/marioai

Python interface + RL stack for MarioAI code from https://code.google.com/archive/p/marioai/downloads

Primary LanguageJava

marioai

This is a clone of the MarioAI engine https://code.google.com/archive/p/marioai/downloads. Additionally all dependencies are managed via Maven.
gym_marioai is a python gym interface that communicates with a java wrapper around the original MarioAI engine.

Quickstart

This instruction will help you to get the environment up and running.
It is necessary to start the java server first, and then initiate the connection on the python side.
A precompiled version of the server .jar is included in the gym_marioai package. You will require Java 1.8 to execute it.

Youtube video:

Watch a video of how Mario learns behavior using this library: https://www.youtube.com/watch?v=oVZokBoSE-I

1) Requirements

  • Java runtime 1.8 (java -version should output something like ... version "1.8.*").
  • python 3.7, pip

2) install the package

in ./gym_marioai, run pip install .

3) run the server

in ./gym_marioai/gym-marioai/server/, run java -jar ./marioai-server-0.1-jar-with-dependencies.jar. The parameter -p allows to specify a port (default is 8080)

4) run the demo

navigate to ./gym_marioai/demo/, then run python demo.py. This will open a separate window with Mario performing random actions in the environment.

MacOS additional steps

to be able to control Mario when running play.py on MacOS, additional permissions must be granted. This can be done via System Preferences -> Security & Privacy -> Tab 'Privacy'. In the categories 'Accessibility' and 'Input-Monitoring', open the lock to allow editing and add your respective IDE (e.g. Visual Studio Code or Terminal) to the list. Then, run the program with administrator permissions: sudo python play.py.

API

Initialization of the environment:
The environment is entirely configured using the gym.make() function.
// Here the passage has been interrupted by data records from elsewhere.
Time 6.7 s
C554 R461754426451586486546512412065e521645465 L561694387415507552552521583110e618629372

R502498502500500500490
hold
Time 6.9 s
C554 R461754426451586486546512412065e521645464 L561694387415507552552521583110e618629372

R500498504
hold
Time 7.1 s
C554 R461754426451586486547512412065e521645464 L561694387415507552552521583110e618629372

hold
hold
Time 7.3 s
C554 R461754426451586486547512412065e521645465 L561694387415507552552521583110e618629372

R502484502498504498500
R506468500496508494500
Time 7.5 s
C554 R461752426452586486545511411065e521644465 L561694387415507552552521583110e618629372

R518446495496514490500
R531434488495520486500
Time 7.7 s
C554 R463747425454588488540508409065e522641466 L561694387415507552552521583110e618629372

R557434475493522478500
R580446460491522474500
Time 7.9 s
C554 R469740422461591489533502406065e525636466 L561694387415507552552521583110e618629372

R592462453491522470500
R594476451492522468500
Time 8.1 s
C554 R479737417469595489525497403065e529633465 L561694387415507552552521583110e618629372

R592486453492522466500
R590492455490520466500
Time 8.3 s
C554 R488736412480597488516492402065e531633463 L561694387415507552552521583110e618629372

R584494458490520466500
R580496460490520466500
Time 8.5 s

Here is an overview of all available parameters including its default values:

env = gym.make("Marioai-v0", host, port, render, rf_width, rf_height, 
               difficulty, seed, level_path, level_length, max_steps, 
               reward_settings, compact_observation, trace_length,
               repeat_action_until_new_observation, enabled_actions)

This will attempt to connect to a running server instance on host:port.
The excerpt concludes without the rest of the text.